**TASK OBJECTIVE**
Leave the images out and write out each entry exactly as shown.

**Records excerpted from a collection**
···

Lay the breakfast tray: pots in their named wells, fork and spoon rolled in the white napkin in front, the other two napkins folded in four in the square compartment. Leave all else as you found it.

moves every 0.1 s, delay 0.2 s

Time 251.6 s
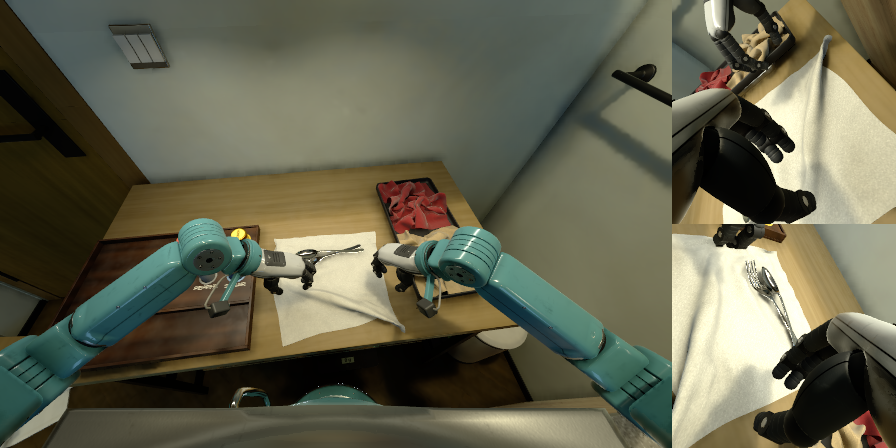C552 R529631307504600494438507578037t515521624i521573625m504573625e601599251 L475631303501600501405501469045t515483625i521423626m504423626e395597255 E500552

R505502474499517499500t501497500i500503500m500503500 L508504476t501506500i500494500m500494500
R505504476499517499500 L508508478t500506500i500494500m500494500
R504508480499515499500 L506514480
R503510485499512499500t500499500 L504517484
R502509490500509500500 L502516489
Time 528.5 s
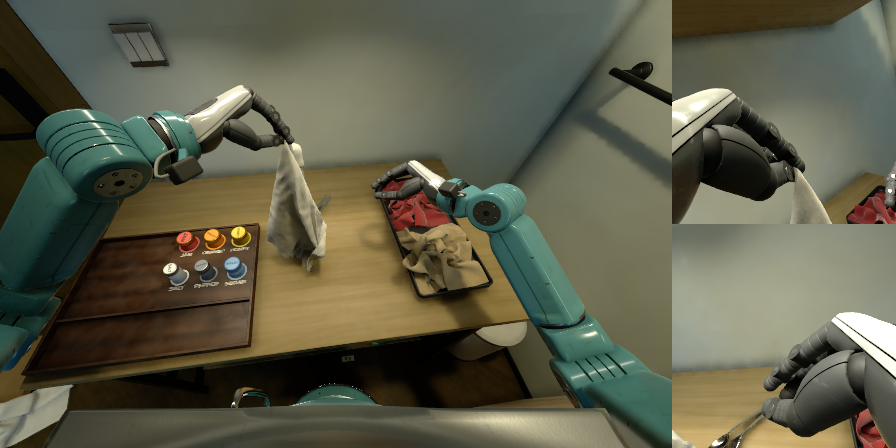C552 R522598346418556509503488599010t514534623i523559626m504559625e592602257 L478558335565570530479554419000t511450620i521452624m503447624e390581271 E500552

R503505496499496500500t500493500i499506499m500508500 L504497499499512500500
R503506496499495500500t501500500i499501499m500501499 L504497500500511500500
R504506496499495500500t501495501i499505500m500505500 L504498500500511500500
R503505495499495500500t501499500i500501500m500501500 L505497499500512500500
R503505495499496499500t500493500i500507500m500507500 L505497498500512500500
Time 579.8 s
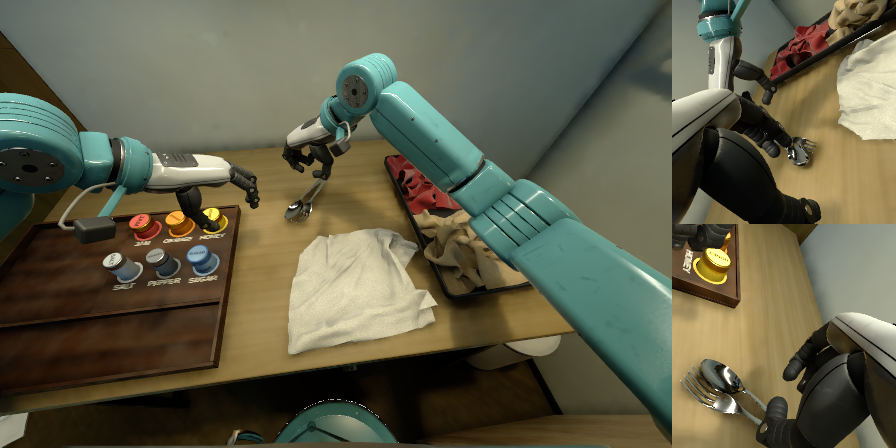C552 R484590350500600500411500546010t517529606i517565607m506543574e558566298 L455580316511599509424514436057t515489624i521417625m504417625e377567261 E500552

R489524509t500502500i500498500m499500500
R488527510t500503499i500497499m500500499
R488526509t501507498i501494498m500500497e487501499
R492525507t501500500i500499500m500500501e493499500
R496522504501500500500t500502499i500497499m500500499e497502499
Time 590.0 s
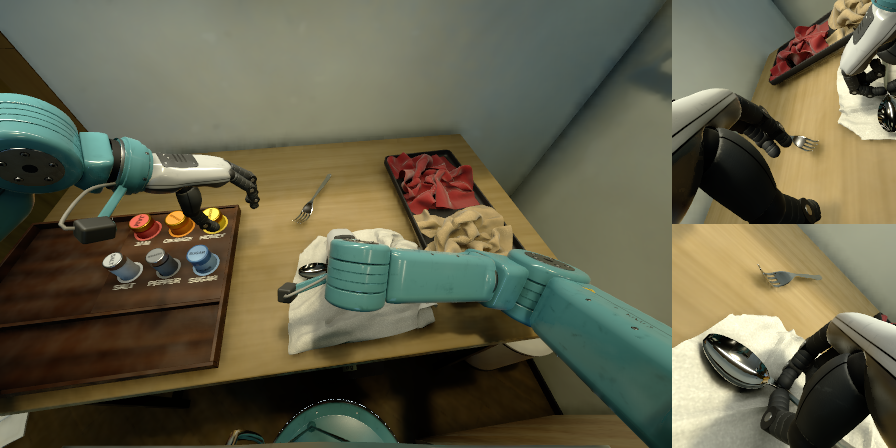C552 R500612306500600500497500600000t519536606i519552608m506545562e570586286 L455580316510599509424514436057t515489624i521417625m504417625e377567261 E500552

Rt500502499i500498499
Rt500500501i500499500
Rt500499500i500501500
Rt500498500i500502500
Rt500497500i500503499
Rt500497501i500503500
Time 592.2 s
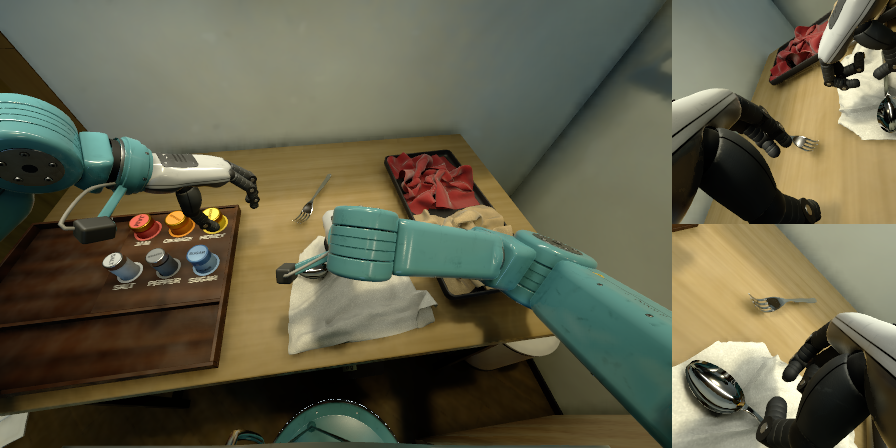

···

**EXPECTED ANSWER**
Lay the breakfast tray: pots in their named wells, fork and spoon rolled in the white napkin in front, the other two napkins folded in four in the square compartment. Leave all else as you found it.

moves every 0.1 s, delay 0.2 s

Time 251.6 s
C552 R529631307504600494438507578037t515521624i521573625m504573625e601599251 L475631303501600501405501469045t515483625i521423626m504423626e395597255 E500552

R505502474499517499500t501497500i500503500m500503500 L508504476t501506500i500494500m500494500
R505504476499517499500 L508508478t500506500i500494500m500494500
R504508480499515499500 L506514480
R503510485499512499500t500499500 L504517484
R502509490500509500500 L502516489
Time 528.5 s
C552 R522598346418556509503488599010t514534623i523559626m504559625e592602257 L478558335565570530479554419000t511450620i521452624m503447624e390581271 E500552

R503505496499496500500t500493500i499506499m500508500 L504497499499512500500
R503506496499495500500t501500500i499501499m500501499 L504497500500511500500
R504506496499495500500t501495501i499505500m500505500 L504498500500511500500
R503505495499495500500t501499500i500501500m500501500 L505497499500512500500
R503505495499496499500t500493500i500507500m500507500 L505497498500512500500
Time 579.8 s
C552 R484590350500600500411500546010t517529606i517565607m506543574e558566298 L455580316511599509424514436057t515489624i521417625m504417625e377567261 E500552

R489524509t500502500i500498500m499500500
R488527510t500503499i500497499m500500499
R488526509t501507498i501494498m500500497e487501499
R492525507t501500500i500499500m500500501e493499500
R496522504501500500500t500502499i500497499m500500499e497502499
Time 590.0 s
C552 R500612306500600500497500600000t519536606i519552608m506545562e570586286 L455580316510599509424514436057t515489624i521417625m504417625e377567261 E500552

Rt500502499i500498499
Rt500500501i500499500
Rt500499500i500501500
Rt500498500i500502500
Rt500497500i500503499
Rt500497501i500503500
Time 592.2 s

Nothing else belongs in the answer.